Trump's tax leak won't turn the election

29 September 2020

2:18 AM

29 September 2020

2:18 AM

Donald Trump has a lot to worry about these days. The man who is deathly afraid of being ‘a loser’ could be weeks away from losing in the most visible way to Joe Biden, a competitor Trump has blatantly suggested may be taking performance-enhancing drugs to stay awake on the campaign trail. 

He is facing an ongoing coronavirus crisis in the United States which passed the 200,000 fatality mark last week. The polls aren’t looking great for the President either; the Washington Post released a survey on Sunday showing Biden up 10-points nationally. The last thing Trump needed was another public relations fire to put out.

But then the New York Times published a months-long investigation on Trump’s history of dodging taxes. The story dominated the President’s news conference on Sunday, where he eviscerated the Times for making up stories to bring him down. You can be sure that Joe Biden and his team are sitting in debate prep, pouring over every line.
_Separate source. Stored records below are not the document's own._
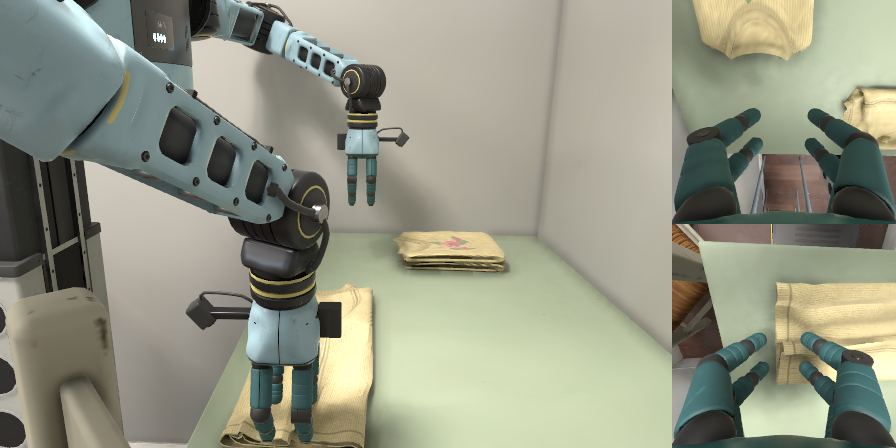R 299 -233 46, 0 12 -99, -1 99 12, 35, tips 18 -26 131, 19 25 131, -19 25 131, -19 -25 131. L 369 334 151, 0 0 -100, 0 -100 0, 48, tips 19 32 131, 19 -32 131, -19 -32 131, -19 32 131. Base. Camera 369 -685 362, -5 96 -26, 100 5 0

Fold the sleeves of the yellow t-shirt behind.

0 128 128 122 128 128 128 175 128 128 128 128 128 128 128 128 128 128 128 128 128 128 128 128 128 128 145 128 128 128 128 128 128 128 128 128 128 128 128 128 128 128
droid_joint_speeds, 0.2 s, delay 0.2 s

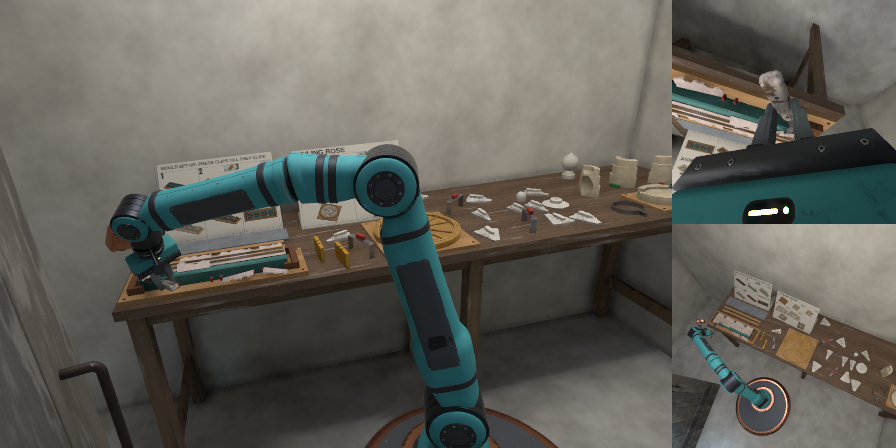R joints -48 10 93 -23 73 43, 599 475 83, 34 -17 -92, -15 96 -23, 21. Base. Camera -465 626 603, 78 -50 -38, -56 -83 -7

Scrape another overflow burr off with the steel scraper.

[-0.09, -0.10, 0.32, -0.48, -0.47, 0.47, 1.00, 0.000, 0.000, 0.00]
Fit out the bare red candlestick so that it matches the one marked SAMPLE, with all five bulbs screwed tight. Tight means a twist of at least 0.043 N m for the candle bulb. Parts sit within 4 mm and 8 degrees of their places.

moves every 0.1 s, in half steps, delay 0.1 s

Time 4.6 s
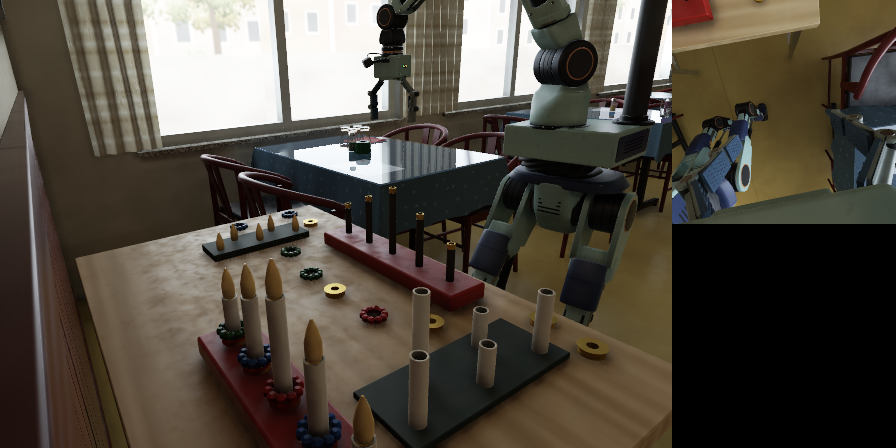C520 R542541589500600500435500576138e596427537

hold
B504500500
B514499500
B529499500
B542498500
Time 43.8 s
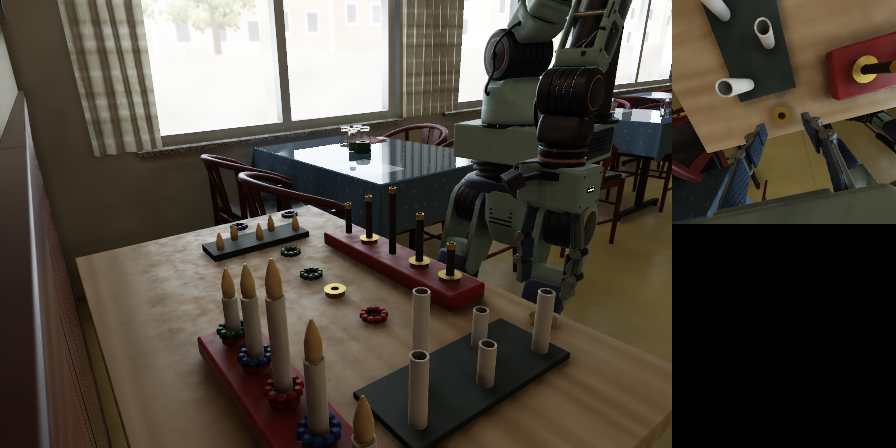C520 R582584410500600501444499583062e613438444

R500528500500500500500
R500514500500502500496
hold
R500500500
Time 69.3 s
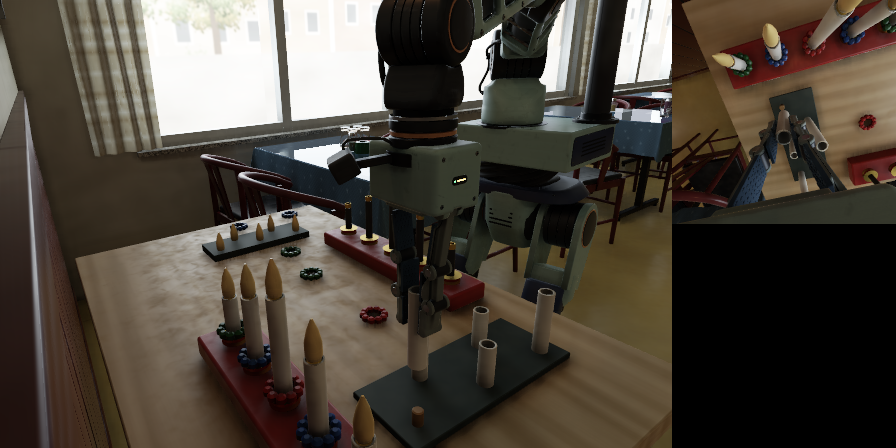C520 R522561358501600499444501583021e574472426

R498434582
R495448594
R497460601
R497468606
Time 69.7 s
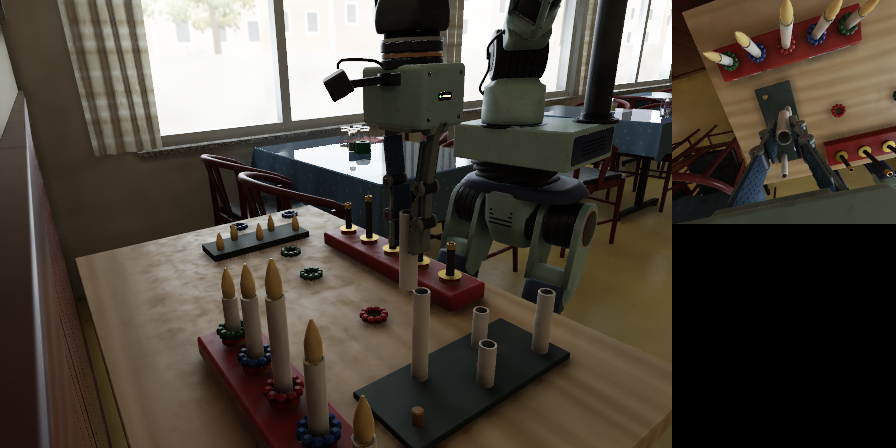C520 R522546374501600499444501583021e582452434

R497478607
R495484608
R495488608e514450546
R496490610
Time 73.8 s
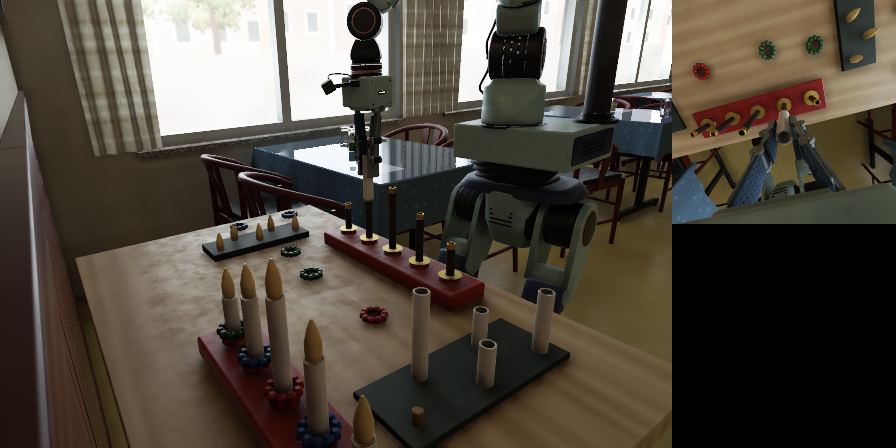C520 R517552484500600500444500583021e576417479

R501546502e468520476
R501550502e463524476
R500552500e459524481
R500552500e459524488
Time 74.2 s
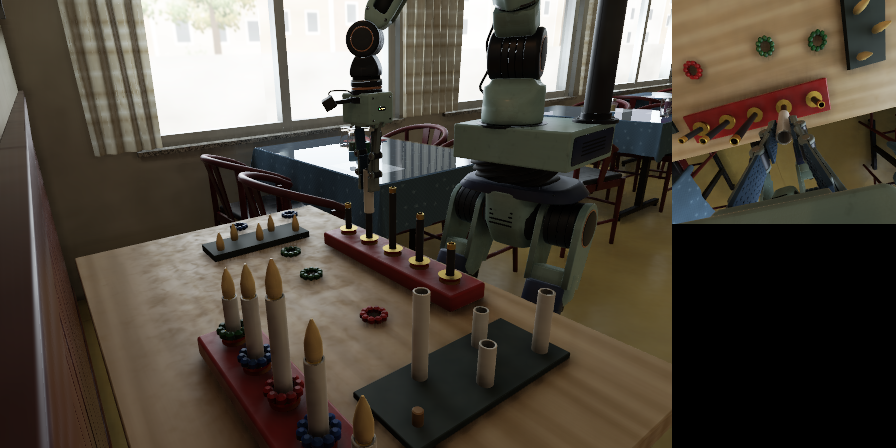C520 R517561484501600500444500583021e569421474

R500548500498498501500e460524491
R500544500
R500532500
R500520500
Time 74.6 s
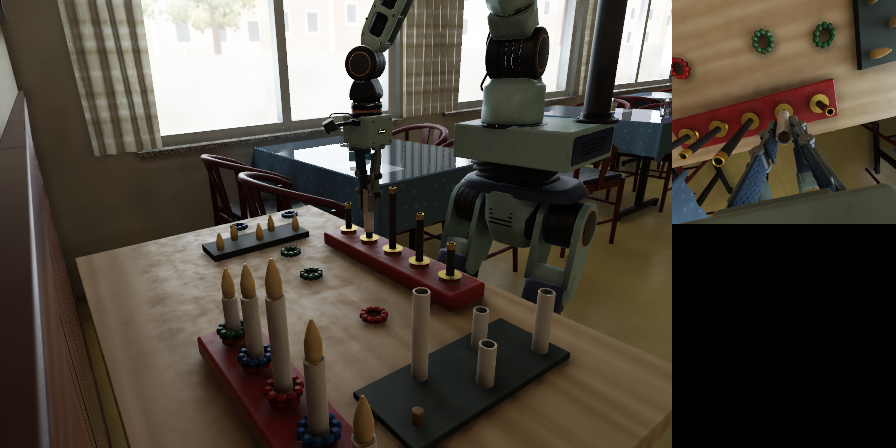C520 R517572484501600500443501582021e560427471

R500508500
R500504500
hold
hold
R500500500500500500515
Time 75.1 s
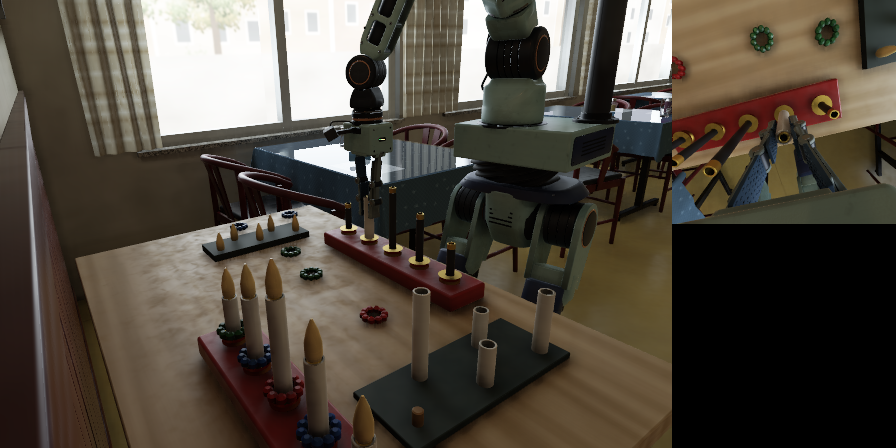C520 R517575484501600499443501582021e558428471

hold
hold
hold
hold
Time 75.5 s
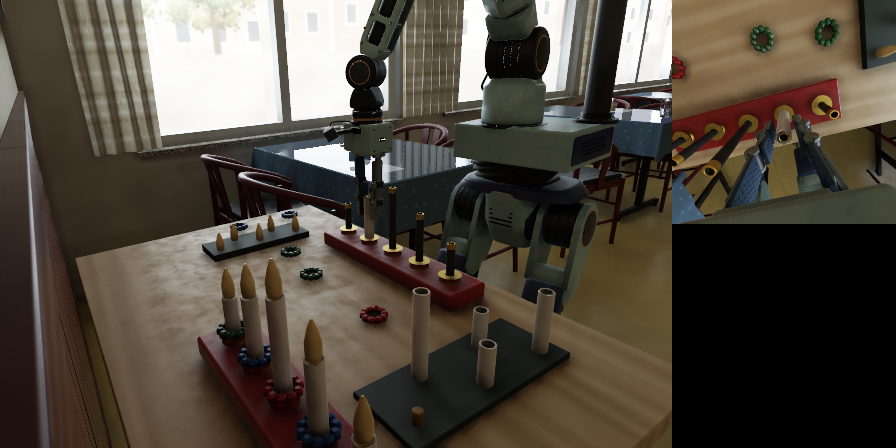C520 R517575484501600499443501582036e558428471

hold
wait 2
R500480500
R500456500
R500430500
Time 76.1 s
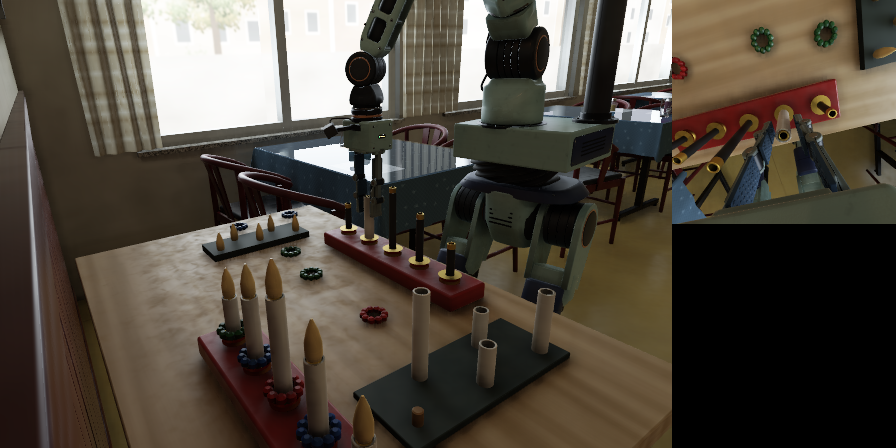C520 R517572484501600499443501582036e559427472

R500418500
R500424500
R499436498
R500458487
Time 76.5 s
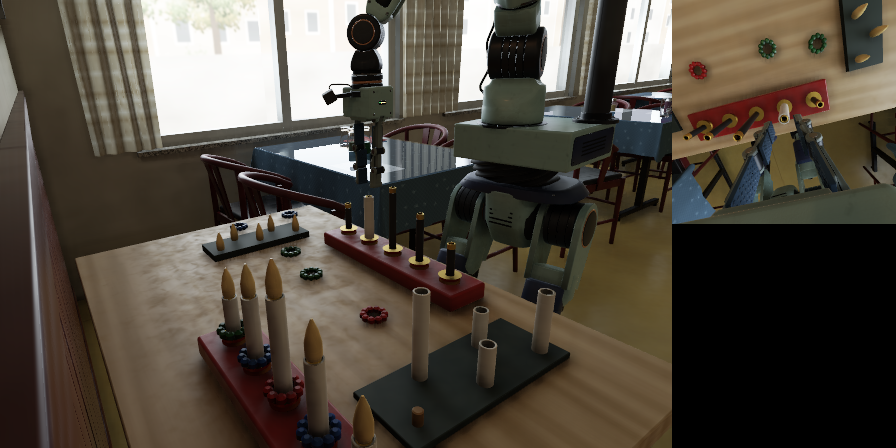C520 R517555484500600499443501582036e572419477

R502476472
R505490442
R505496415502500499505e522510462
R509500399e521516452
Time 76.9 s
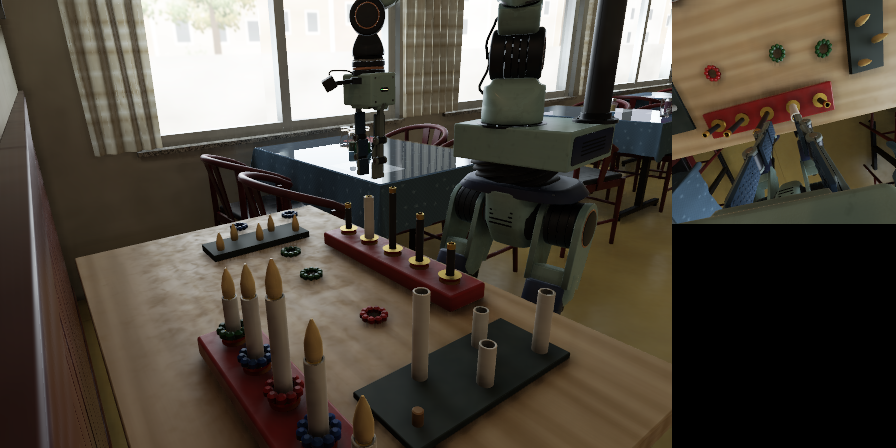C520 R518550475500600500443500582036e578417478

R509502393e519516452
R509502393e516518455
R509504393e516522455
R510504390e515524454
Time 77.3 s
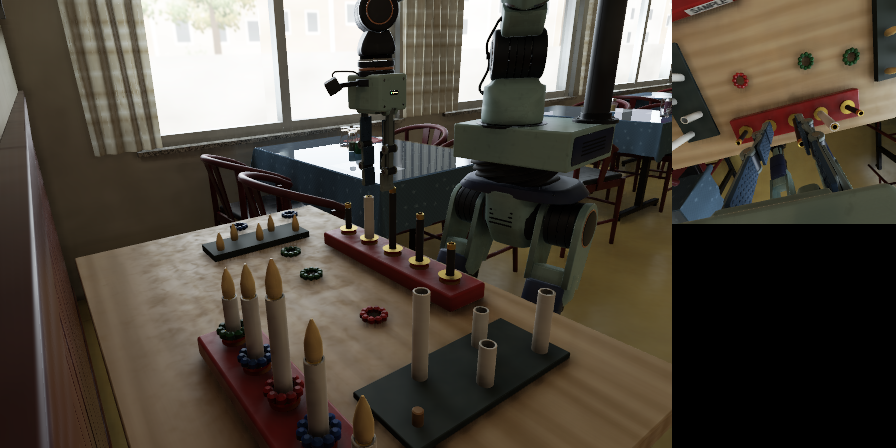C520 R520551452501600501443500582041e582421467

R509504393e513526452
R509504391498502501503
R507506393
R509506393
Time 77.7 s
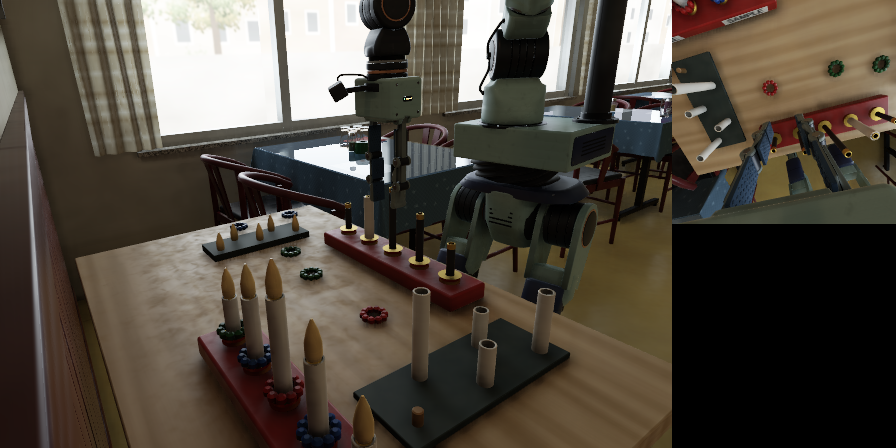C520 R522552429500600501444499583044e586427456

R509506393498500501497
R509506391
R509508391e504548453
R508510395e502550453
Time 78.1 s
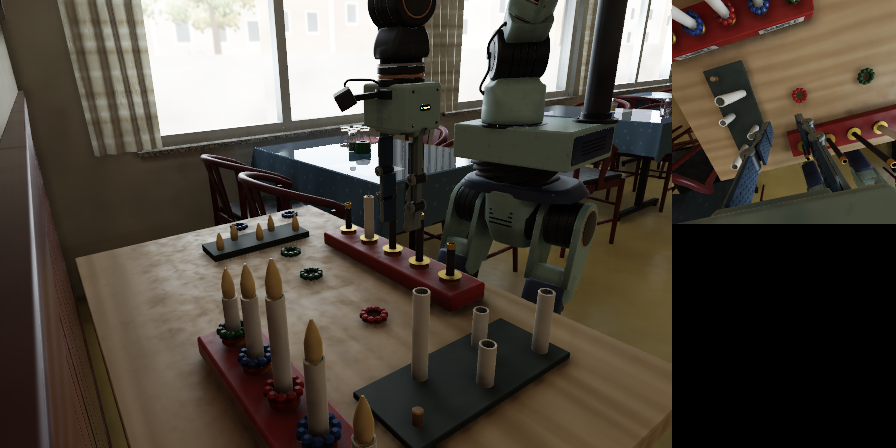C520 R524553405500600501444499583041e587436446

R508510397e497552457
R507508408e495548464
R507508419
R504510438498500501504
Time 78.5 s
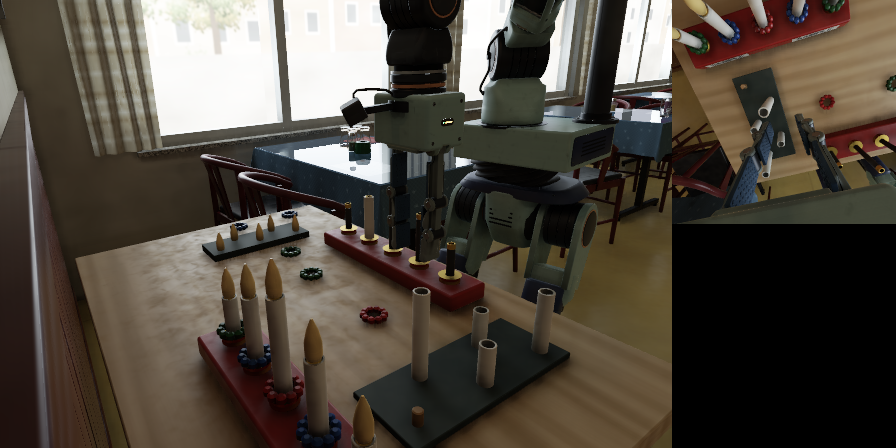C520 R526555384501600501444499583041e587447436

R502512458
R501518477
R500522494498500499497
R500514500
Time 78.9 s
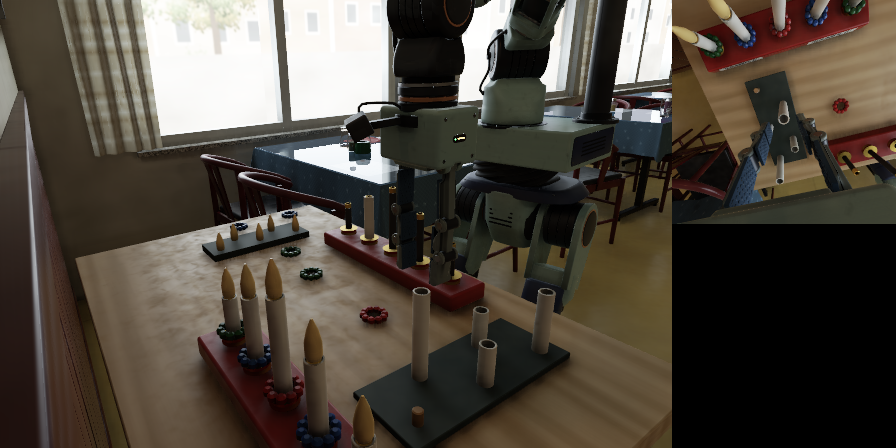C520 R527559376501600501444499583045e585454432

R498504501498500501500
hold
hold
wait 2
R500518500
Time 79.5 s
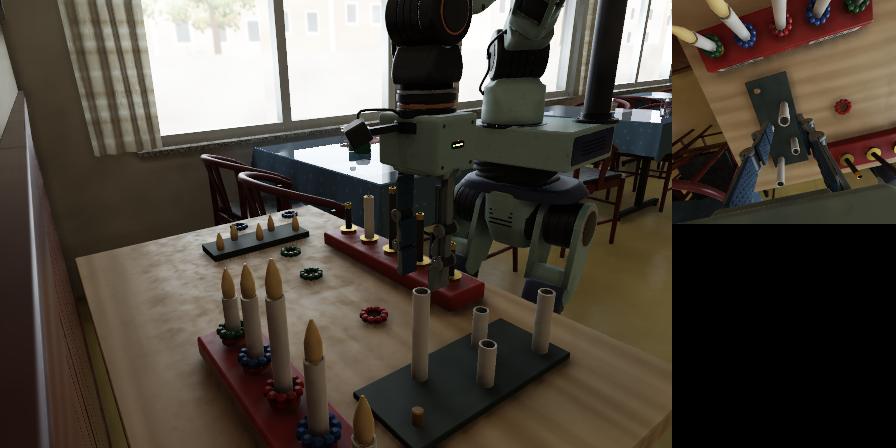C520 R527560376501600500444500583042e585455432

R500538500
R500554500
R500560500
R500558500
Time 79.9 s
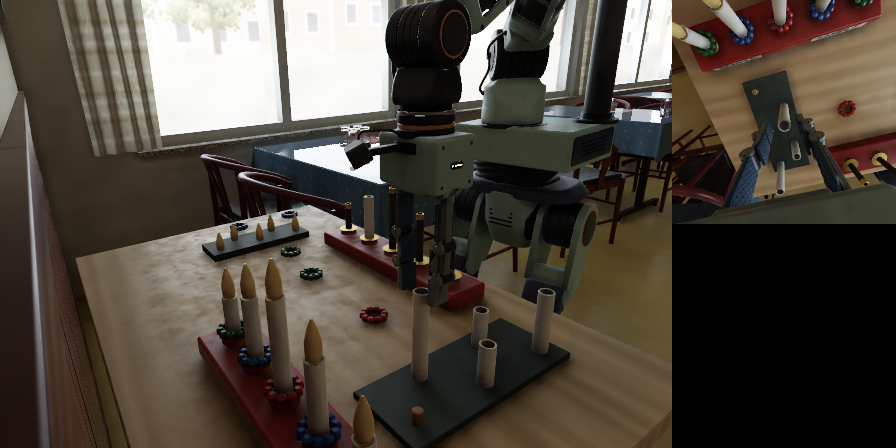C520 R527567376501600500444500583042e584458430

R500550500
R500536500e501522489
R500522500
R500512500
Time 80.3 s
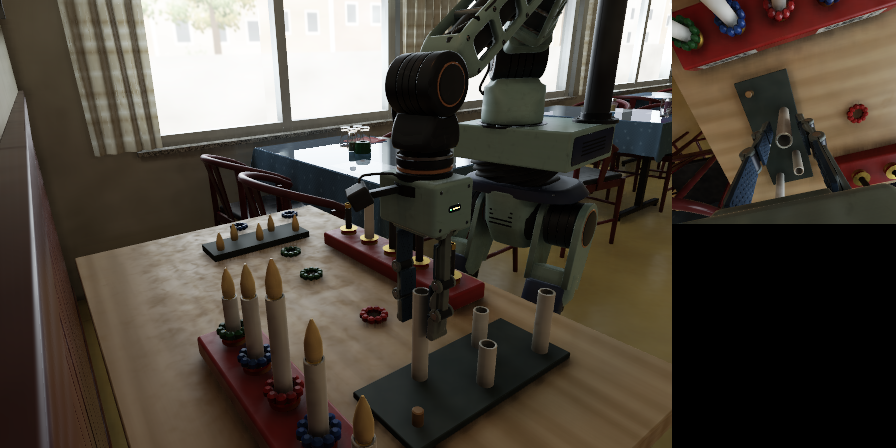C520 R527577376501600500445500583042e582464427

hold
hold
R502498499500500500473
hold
The story itself is steeped in technical innuendo. If you aren’t a tax attorney or a finance buff, you might fall asleep before reaching the end. But the bottom-line conclusion is unmistakable: Trump has lost so much money on his business ventures over the years that he was able to avoid paying federal income taxes. In 2017, Trump’s total federal income tax bill was only $750 (£580), about as much as some Americans pay for health insurance on a monthly basis. He is the subject of an audit for a $72.9 million (£58 million) tax refund he received from the federal government in 2010. Trump was off-the-hook for federal income taxes for 11 out of the 18 years the Times examined in its report. Meanwhile, he continued spending lavishly on haircuts and private aircraft, where he wrote off the costs as a business expense.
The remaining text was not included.